Although Regent Records continues as an operating company, there is very little output on their label. The Savoy-Regent labels announce that they will distribute Dee Gee Records, a company founded by jazz great Dizzy Gillespie. Late in the year Fred Mendelsohn returns to the label but the growing popularity of R & B across the country makes the Savoy label the focus of attention. By 1956 Regent appears with a cocktail jazz trio led by Robert Banks on a record of "Moonlight Serenade" and "Sentimental Journey" on #7501. There are announced plans to begin an LP line for the label but nothing further of any substance is issued under the Regent line.

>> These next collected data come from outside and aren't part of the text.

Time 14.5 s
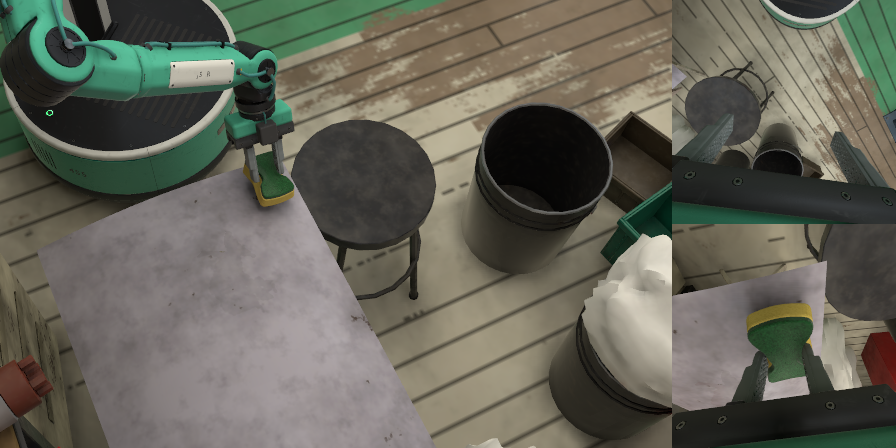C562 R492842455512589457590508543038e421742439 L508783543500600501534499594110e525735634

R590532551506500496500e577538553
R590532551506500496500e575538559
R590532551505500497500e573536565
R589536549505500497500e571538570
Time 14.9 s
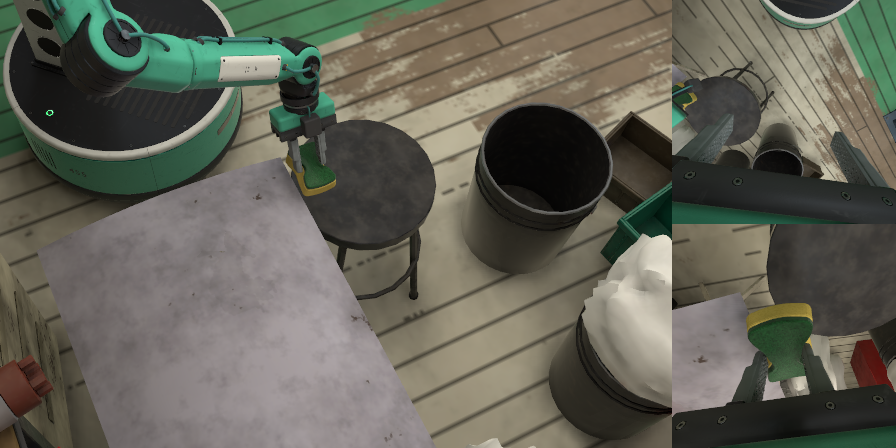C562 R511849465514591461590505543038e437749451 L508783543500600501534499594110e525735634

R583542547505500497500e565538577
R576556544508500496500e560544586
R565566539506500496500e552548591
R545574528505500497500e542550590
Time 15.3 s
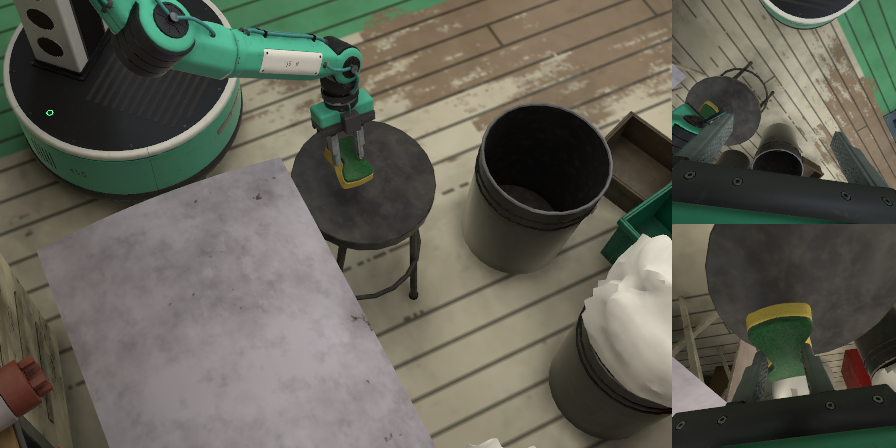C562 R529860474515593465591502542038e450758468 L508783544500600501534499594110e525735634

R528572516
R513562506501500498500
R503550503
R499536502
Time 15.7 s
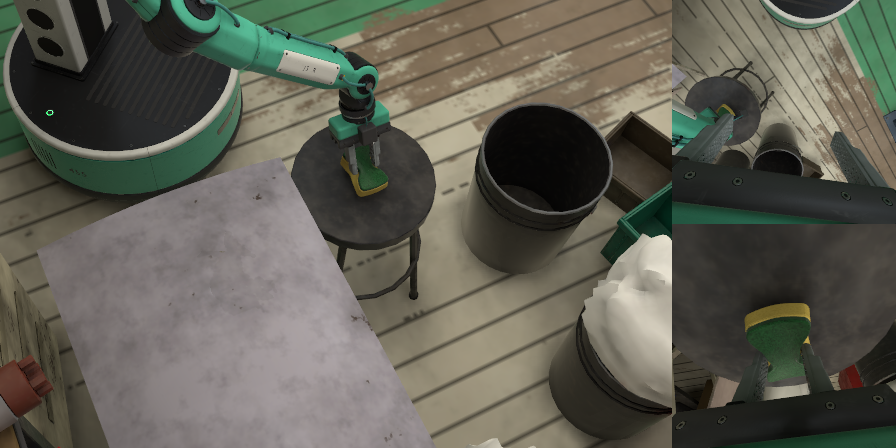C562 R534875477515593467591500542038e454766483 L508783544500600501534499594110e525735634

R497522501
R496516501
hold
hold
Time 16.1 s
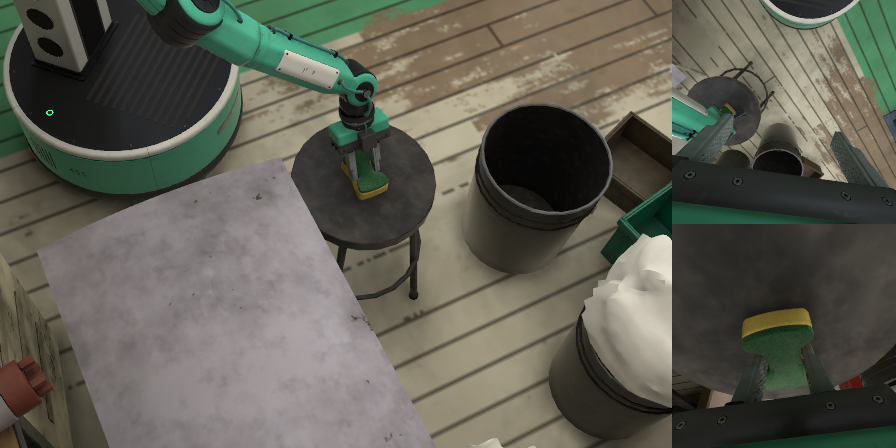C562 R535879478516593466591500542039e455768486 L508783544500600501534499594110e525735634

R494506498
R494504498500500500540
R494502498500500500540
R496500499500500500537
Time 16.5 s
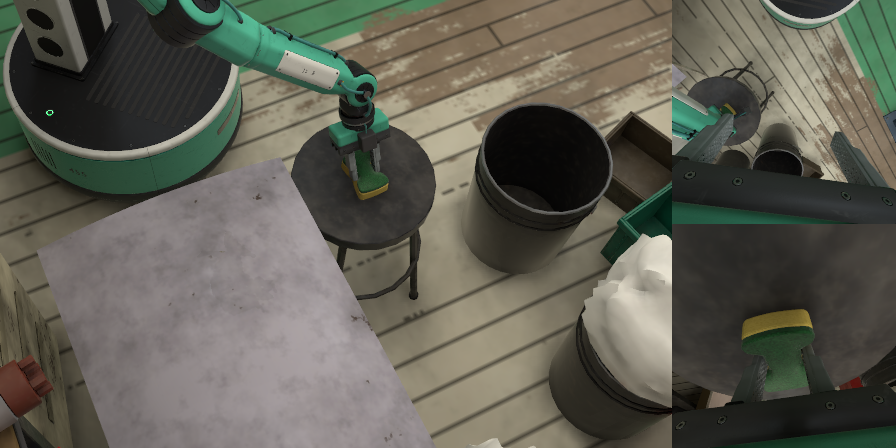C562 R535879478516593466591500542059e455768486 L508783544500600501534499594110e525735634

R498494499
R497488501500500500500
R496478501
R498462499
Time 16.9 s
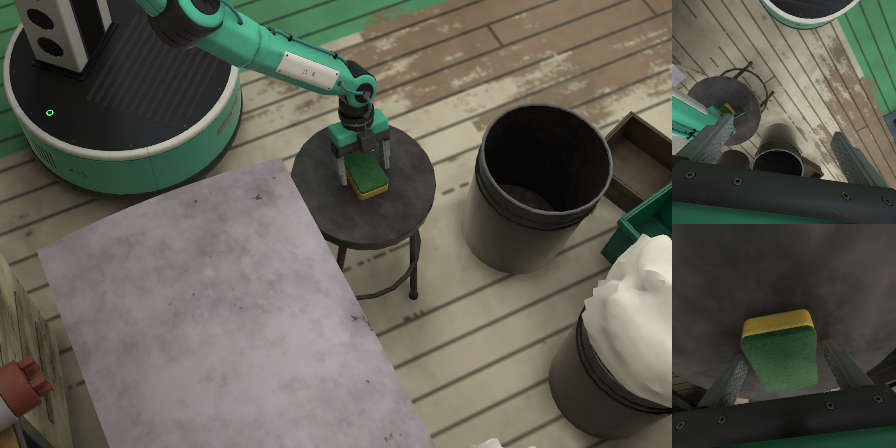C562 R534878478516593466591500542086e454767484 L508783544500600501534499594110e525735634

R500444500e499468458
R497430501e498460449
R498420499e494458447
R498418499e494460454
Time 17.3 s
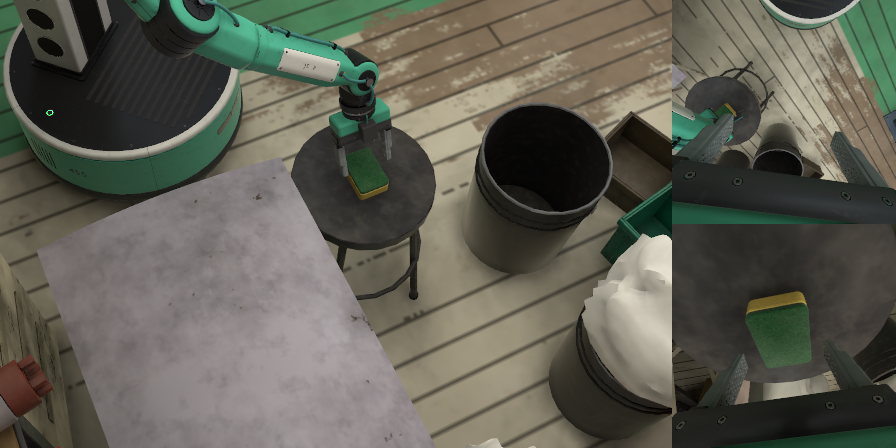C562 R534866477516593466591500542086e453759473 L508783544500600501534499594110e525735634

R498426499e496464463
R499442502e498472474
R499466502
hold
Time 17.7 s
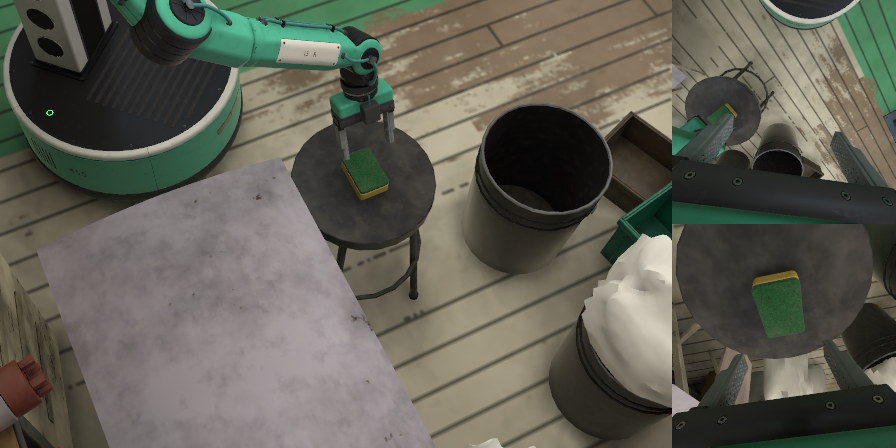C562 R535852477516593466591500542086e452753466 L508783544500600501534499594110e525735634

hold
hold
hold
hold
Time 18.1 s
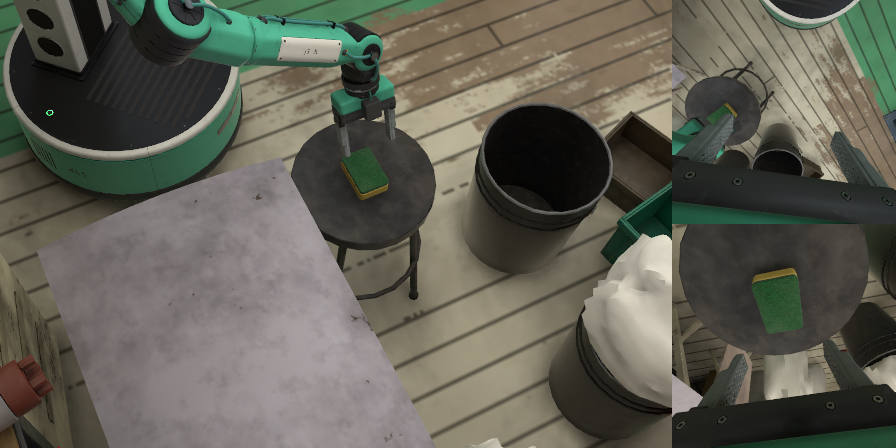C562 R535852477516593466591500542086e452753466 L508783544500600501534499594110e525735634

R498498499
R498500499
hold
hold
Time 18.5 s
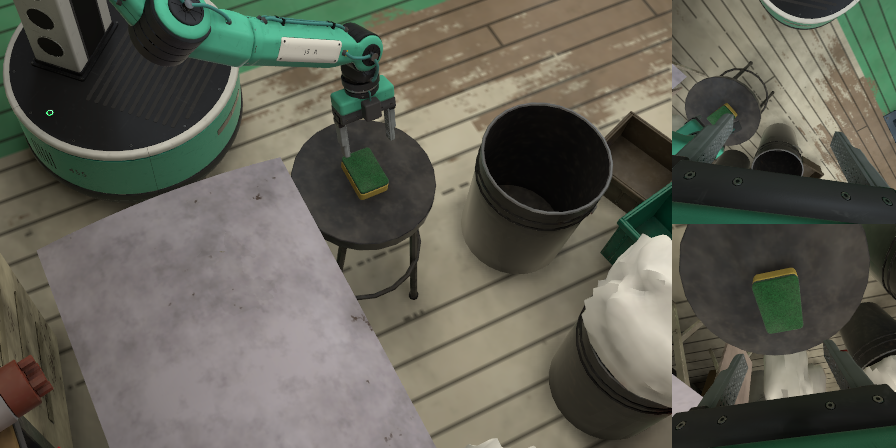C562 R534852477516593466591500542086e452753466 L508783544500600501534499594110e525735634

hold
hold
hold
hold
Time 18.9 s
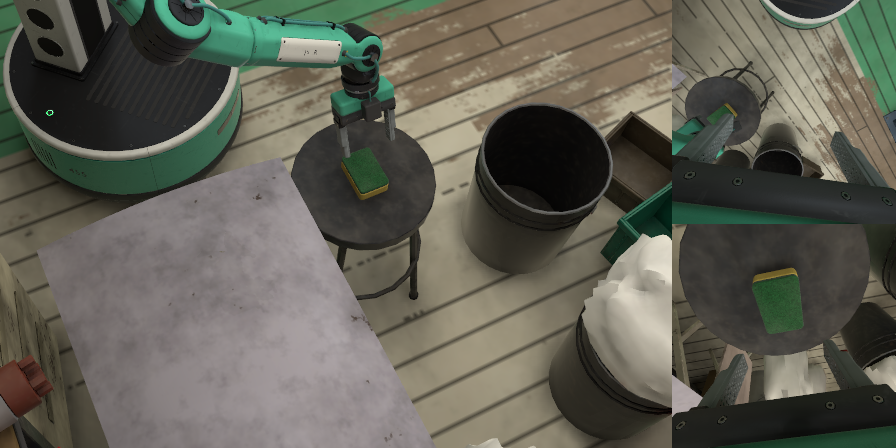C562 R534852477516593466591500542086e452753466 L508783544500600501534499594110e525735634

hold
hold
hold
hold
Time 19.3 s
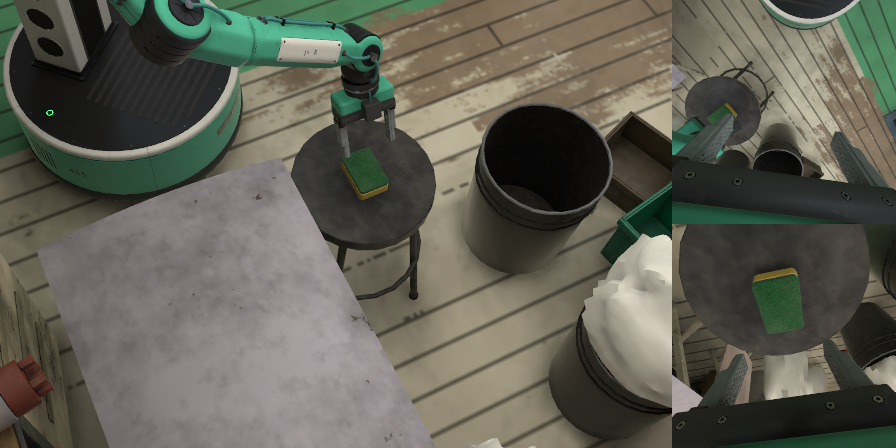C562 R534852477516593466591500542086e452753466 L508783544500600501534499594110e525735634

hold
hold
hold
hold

So this was the end of the line for Regent, a viable R & B label that existed in the shadow of its much more prolific and successful sister company Savoy. Because of the status of Savoy Records, Regent was less of a player in the spread of the music than perhaps it should have been but that is the history of the industry. Regent was part of that history and left behind a record of its output that can be a very rewarding experience for the interested listener.